Venía a mi mente las tardes jugando "yeimi", "ponchado", cartas y canicas con mis primos y amigos. Eran tardes divertidas, que además de divertirnos, nos permitía integrarnos y formar estrechos lazos de amistad y cariño entre todos.
Es muy triste que hoy en día vemos a nuestros niños y niñas relativamente "pegados" de los celulares, computadores y otros aparatos, que poco a poco no sólo les quitan tiempo de estudio, sino también que los alejan de sus familias y amigos, a tal punto que terminan aislándose del mundo que los rodea.
No estoy en contra de la tecnología, de hecho, más de uno de nosotros ahora piensa que si hubiéramos tenido algo de eso en nuestra niñez y adolescencia, la vida se nos hubiese dado un poco más fácil, en especial a la hora de consultar tareas.
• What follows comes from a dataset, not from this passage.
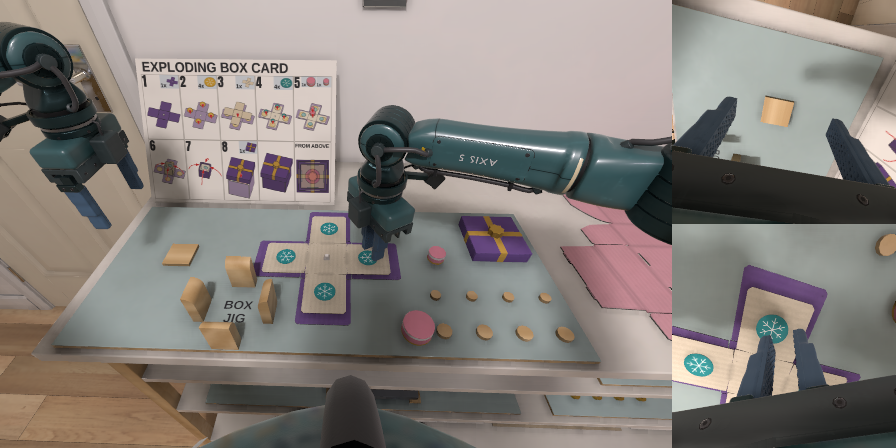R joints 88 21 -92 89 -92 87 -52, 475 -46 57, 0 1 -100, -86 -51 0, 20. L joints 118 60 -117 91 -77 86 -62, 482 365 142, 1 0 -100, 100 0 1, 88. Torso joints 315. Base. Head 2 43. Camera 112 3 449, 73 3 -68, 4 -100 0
Pero, gracias a Dios, pertenecí a una generación en la que los libros eran nuestro mundo de consulta, y la verdad, vivíamos un poco más felices, pues no nos dábamos cuenta de la vida de los demás.
Este es un llamado a los padres de familia, para que controlen a sus hijos en este tema. No podemos permitir que los lazos familiares se acaben por culpa de estos aparatos. Y por el contrario, tratar de utilizarlos para unir estos vínculos y nuevamente poner a la familia como el PRINCIPAL núcleo de la sociedad.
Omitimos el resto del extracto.